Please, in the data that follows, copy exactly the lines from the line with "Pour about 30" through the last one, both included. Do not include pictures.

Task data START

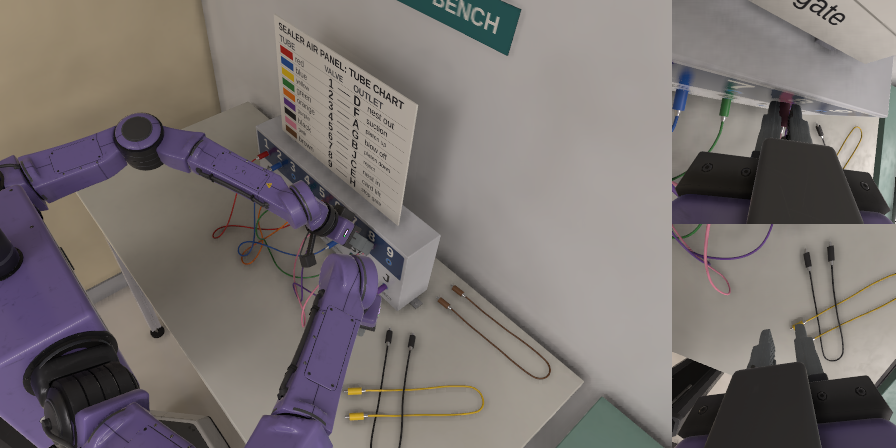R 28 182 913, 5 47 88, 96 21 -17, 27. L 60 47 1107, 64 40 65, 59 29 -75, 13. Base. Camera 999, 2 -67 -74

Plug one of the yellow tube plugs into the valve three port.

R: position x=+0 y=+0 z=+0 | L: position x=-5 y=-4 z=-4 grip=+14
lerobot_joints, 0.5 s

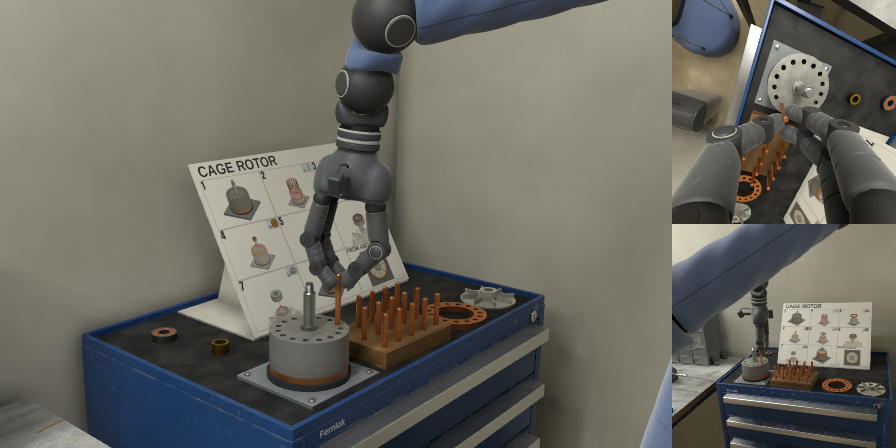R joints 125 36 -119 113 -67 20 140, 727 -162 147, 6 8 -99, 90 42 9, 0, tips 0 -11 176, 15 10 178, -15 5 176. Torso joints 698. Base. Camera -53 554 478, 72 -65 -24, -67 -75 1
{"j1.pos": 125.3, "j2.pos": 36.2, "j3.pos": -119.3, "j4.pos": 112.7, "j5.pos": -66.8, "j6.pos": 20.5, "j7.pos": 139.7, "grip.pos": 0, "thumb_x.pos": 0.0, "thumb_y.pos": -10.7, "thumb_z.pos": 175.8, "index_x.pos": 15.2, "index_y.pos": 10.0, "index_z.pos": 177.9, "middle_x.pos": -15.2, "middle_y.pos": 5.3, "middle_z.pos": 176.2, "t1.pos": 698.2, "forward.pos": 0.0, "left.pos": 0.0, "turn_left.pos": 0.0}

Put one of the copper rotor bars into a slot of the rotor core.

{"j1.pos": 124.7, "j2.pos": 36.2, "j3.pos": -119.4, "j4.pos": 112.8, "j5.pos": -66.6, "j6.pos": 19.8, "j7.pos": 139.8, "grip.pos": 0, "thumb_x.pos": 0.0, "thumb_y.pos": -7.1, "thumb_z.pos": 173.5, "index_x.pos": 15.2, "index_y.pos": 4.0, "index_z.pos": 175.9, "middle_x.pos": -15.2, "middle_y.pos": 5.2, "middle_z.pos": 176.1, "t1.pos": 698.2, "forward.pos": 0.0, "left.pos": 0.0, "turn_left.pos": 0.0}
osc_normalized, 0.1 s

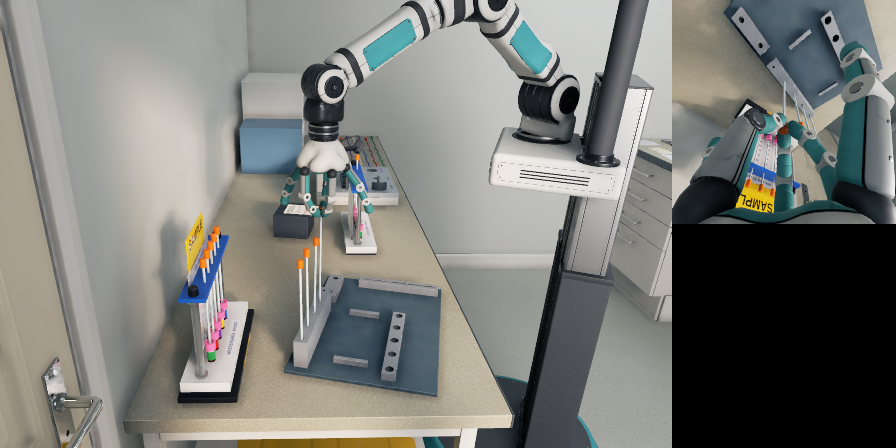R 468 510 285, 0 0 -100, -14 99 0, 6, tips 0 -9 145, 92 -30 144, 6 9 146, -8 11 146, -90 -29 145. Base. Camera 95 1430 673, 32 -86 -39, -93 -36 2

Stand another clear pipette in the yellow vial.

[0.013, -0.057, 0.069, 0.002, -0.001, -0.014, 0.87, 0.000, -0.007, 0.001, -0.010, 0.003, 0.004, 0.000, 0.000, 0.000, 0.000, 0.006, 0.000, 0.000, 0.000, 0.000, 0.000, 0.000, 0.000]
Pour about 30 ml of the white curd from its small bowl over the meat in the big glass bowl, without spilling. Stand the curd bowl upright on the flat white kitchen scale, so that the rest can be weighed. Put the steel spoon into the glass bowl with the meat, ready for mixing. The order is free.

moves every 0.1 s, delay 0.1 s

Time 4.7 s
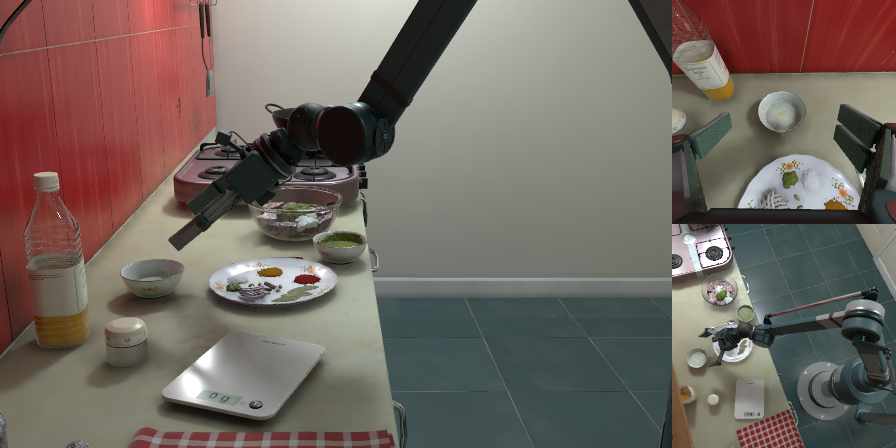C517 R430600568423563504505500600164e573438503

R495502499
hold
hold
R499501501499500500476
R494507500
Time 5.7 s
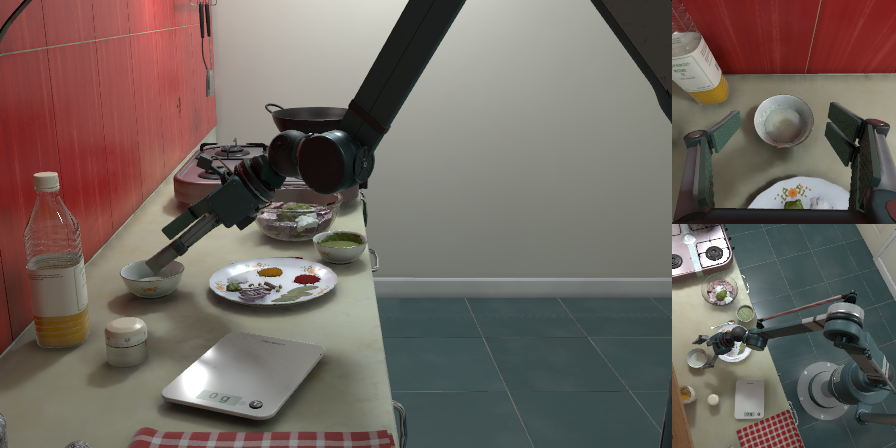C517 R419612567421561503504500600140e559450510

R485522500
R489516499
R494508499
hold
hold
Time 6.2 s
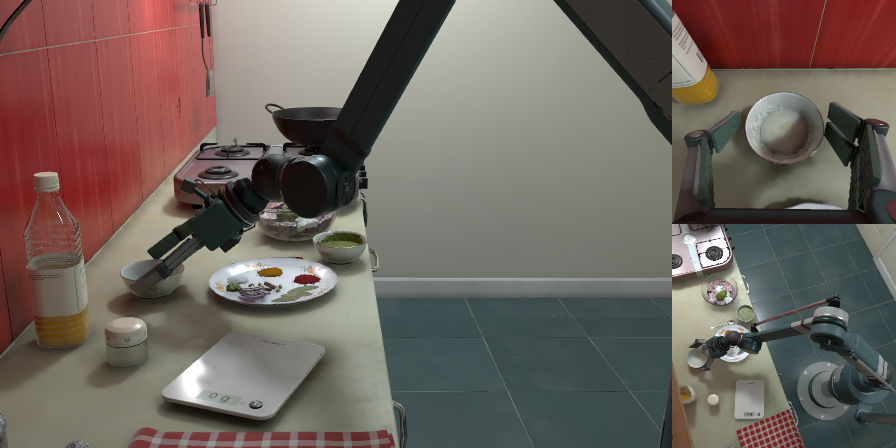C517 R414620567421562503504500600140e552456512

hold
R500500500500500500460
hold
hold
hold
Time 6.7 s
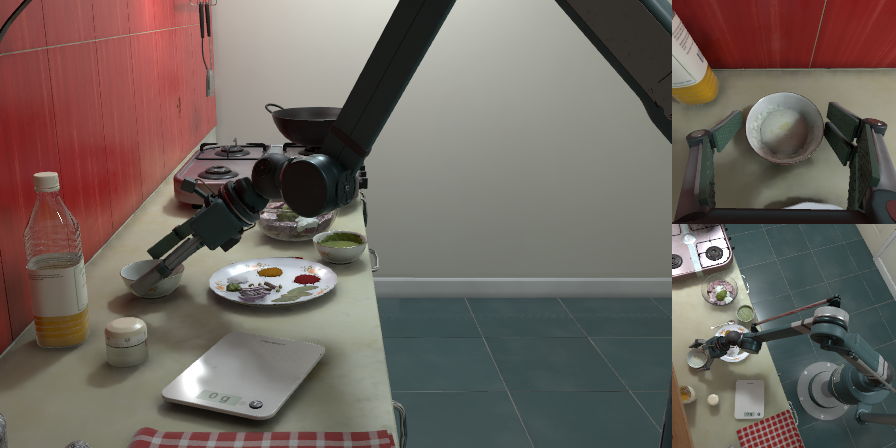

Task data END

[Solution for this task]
Pour about 30 ml of the white curd from its small bowl over the meat in the big glass bowl, without spilling. Stand the curd bowl upright on the flat white kitchen scale, so that the rest can be weighed. Put the steel spoon into the glass bowl with the meat, ready for mixing. The order is free.

moves every 0.1 s, delay 0.1 s

Time 4.7 s
C517 R430600568423563504505500600164e573438503

R495502499
hold
hold
R499501501499500500476
R494507500
Time 5.7 s
C517 R419612567421561503504500600140e559450510

R485522500
R489516499
R494508499
hold
hold
Time 6.2 s
C517 R414620567421562503504500600140e552456512

hold
R500500500500500500460
hold
hold
hold
Time 6.7 s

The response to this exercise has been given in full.